我刚刚从互联网上了解了战略模式的真正含义。但是我想知道它如何改善我的代码。例如,我在Internet上这样找到以下代码。这是名为Animal的超类:
abstract public class Animal {
private String name;
private int weight;
private String sound;
public void setName(String name){
this.name = name;
}
public String getName(){
return name;
}
public void setWeight(int weight){
if(weight > 0){
this.weight = weight;
}else {
System.out.println("Weight must be bigger than 0");
}
}
public int getWeight(){
return weight;
}
public void setSound(String sound){
this.sound = sound;
}
public String getSound(){
return sound;
}
public void specialMethod(){
System.out.println("Ok");
}
}
这是名为Dog的子类:
public class Dog extends Animal {
public void digHole(){
System.out.println("Dig a hole");
}
public Dog(){
super();
setSound("bark");
}
public void testSuper(Animal obj){
System.out.println(obj.getName());
}
}
在教程中,它说是否要增加飞行能力,以便我可以检查狗是否可以飞行。
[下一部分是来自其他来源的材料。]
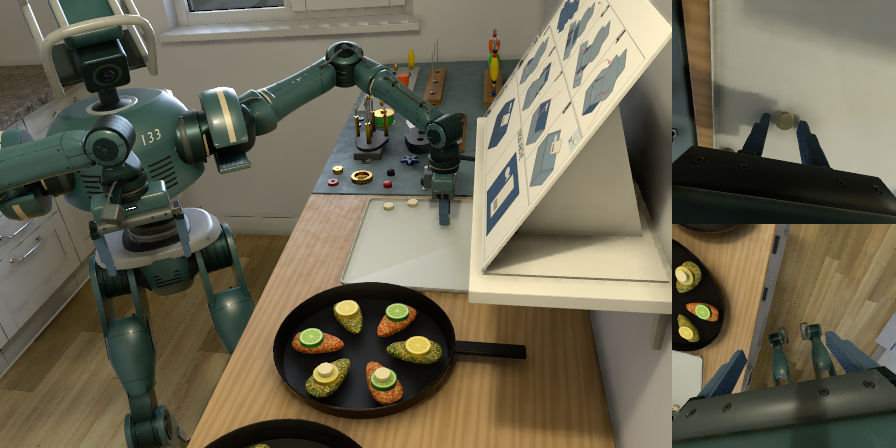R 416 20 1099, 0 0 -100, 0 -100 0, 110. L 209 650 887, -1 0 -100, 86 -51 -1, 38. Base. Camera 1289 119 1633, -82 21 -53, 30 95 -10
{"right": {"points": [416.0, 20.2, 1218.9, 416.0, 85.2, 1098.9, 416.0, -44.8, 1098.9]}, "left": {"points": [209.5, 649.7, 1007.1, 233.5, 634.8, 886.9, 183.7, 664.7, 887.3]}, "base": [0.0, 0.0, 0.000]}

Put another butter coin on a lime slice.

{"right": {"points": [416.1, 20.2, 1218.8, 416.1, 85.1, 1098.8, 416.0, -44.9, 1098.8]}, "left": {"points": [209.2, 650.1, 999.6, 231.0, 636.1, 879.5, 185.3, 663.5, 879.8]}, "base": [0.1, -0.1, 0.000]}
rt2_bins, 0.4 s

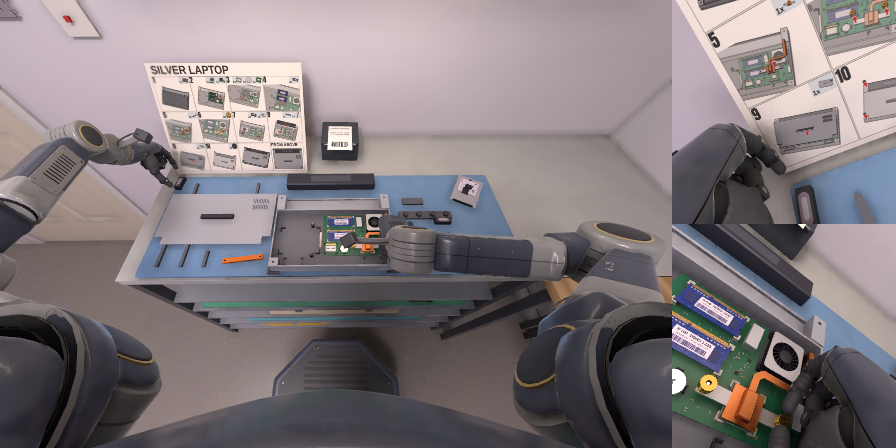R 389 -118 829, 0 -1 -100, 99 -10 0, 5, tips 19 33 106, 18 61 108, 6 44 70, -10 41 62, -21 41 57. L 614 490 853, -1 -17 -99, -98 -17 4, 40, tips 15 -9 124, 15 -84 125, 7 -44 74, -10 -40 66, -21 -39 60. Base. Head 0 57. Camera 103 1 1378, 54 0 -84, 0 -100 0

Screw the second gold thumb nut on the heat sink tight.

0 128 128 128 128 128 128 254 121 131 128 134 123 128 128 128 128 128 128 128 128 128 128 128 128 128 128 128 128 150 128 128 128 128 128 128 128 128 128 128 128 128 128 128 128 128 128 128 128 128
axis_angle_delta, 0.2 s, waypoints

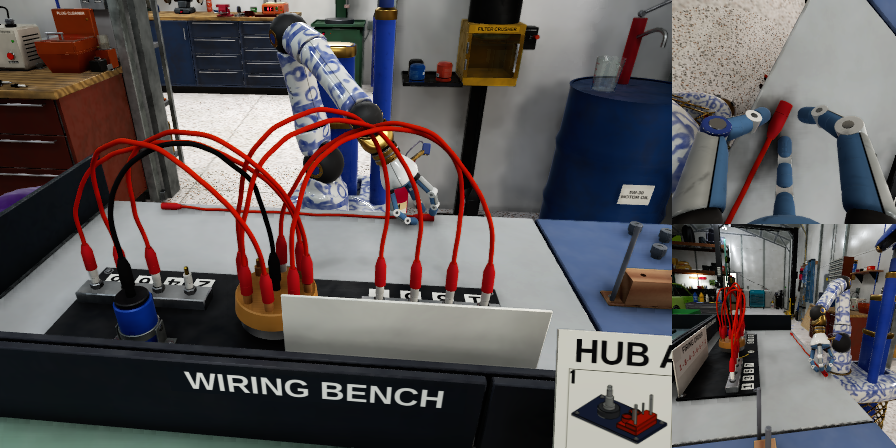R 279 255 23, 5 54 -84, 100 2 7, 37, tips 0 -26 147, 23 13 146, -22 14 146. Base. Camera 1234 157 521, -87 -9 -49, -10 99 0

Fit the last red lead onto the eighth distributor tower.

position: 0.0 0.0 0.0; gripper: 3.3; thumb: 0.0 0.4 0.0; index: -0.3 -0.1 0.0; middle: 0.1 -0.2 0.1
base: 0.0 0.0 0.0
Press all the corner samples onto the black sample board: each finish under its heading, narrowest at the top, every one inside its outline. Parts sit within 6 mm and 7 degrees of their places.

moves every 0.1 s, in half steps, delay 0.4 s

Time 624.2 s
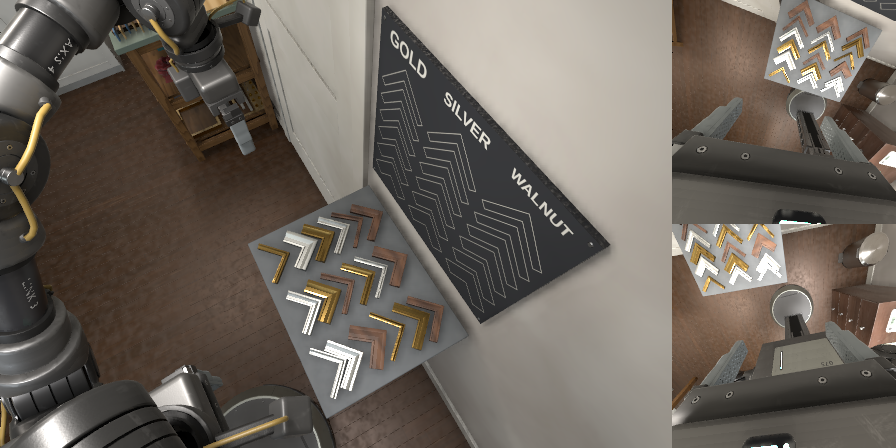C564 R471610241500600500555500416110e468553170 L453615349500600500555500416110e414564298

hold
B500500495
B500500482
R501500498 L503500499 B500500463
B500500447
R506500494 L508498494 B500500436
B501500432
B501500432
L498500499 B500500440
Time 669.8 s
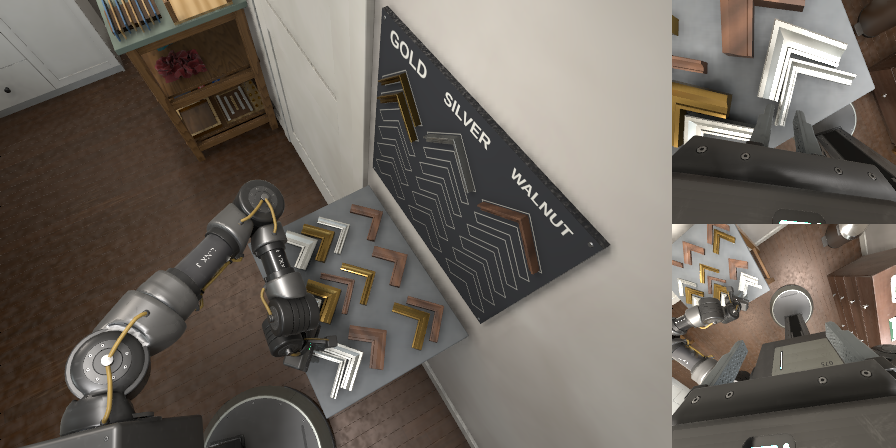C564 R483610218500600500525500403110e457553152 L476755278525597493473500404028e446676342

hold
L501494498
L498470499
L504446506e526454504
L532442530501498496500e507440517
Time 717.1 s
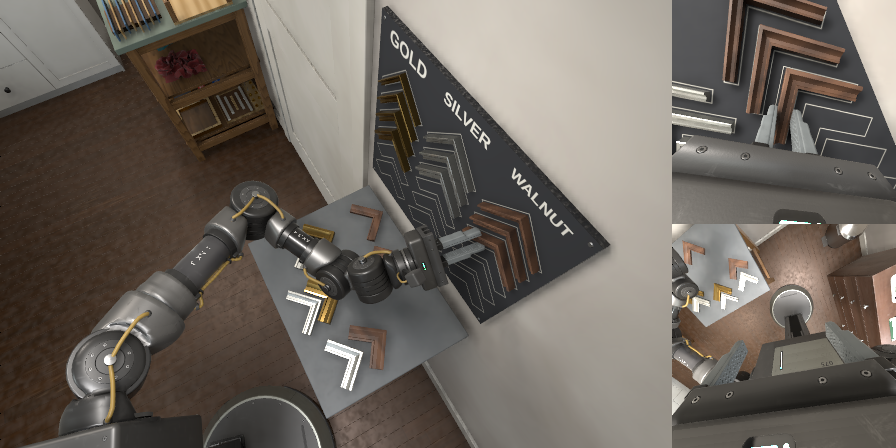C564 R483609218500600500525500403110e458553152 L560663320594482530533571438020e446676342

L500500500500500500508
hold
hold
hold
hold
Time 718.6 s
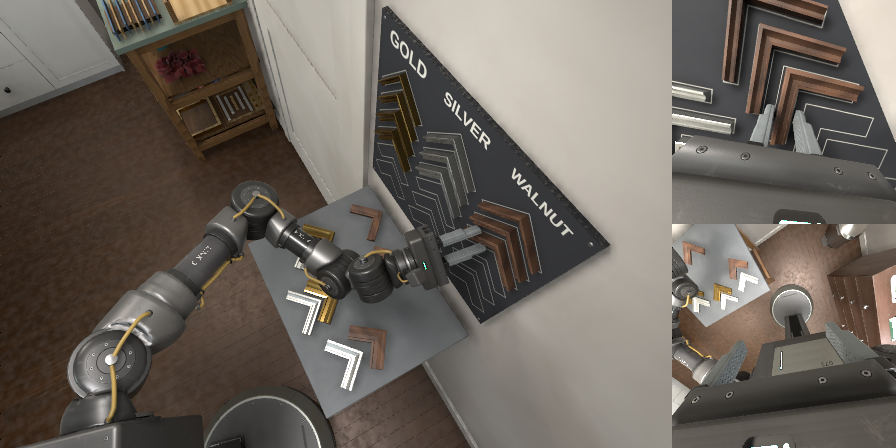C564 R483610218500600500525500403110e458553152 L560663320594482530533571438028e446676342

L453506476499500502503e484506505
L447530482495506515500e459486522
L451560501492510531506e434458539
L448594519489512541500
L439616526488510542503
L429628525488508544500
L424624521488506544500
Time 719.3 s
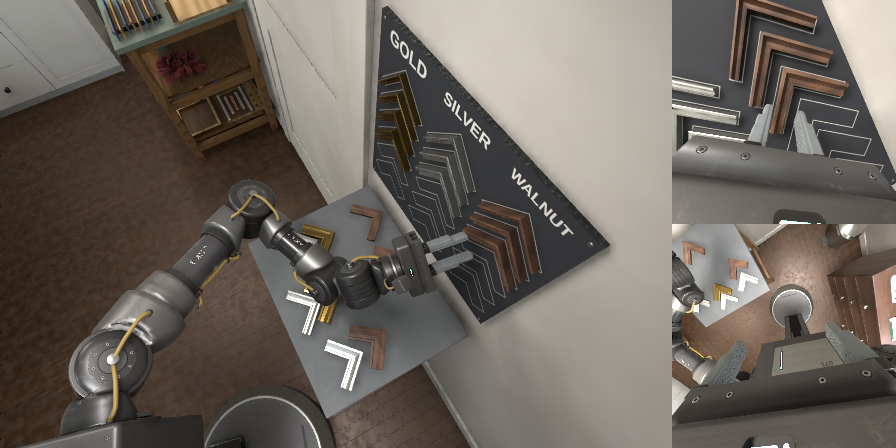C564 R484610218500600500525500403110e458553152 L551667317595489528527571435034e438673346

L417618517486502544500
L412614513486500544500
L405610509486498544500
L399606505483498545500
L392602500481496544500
如下面的代码所示,像这样直接添加代码是不好的。
具有超强飞行能力方法的超一流动物
abstract public class Animal {
private String name;
private int weight;
private String sound;
// Add fly method to the superclass which is a bad idea
public String fly(){
return " I am flying ";
}
public void setName(String name){
this.name = name;
}
public String getName(){
return name;
}
public void setWeight(int weight){
if(weight > 0){
this.weight = weight;
}else {
System.out.println("Weight must be bigger than 0");
}
}
public int getWeight(){
return weight;
}
public void setSound(String sound){
this.sound = sound;
}
public String getSound(){
return sound;
}
public void specialMethod(){
System.out.println("Ok");
}
}
使用策略模式,我们可以使用fly方法创建名为Flys的接口,允许任何子类实现该方法,因此,如本教程所示,我创建了名为Flys的接口,其中有两个实现该接口的子类:
public interface Flys {
String fly();
}
class ItFlys implements Flys{
public String fly(){
return "Flying high";
}
}
class CantFly implements Flys{
public String fly(){
return "I can't fly";
}
}
建立介面后,就可以重构Animal类,
abstract public class Animal {
private String name;
private int weight;
private String sound;
Flys flyingType; // Add an object of the interface to the superclass
public String tryToFly(){ // add a new method tryToFly
return flyingType.fly();
}
// Adding another method named setFlyingAbility
public void setFlyingAbility(Flys newFlyType){
flyingType = newFlyType;
}
public void setName(String name){
this.name = name;
}
public String getName(){
return name;
}
public void setWeight(int weight){
if(weight > 0){
this.weight = weight;
}else {
System.out.println("Weight must be bigger than 0");
}
}
public int getWeight(){
return weight;
}
public void setSound(String sound){
this.sound = sound;
}
public String getSound(){
return sound;
}
public void specialMethod(){
System.out.println("Ok");
}
}
现在,在我的Dog子类中,我只需添加另一个代码
public class Dog extends Animal {
public Dog(){
super();
setSound("bark");
flyingType = new CantFly(); // I set flyingType object
}
public void digHole(){
System.out.println("Dig a hole");
}
public void testSuper(Animal obj){
System.out.println(obj.getName());
}
}
在最后一堂课,我可以执行所有代码,并检查我的Dog课是否可以飞行。
public class AnimalPlay {
public static void main(String args[]){
Animal sparky = new Dog();
Animal tweety = new Bird();
System.out.println("Dog " + sparky.tryToFly()); // the result is I can't fly
System.out.println("Bird " + tweety.tryToFly()); // the result is I am flying
sparky.setFlyingAbility(new ItFlys());
System.out.println("Dog " + sparky.tryToFly()); // the result is I am flying
}
}
我的问题是,如果仍然以传统方式添加fly()方法,它会得到相同的结果吗?
在超类中添加fly()方法,以便可以在Dog类中覆盖fly()方法,但这不是一个好主意。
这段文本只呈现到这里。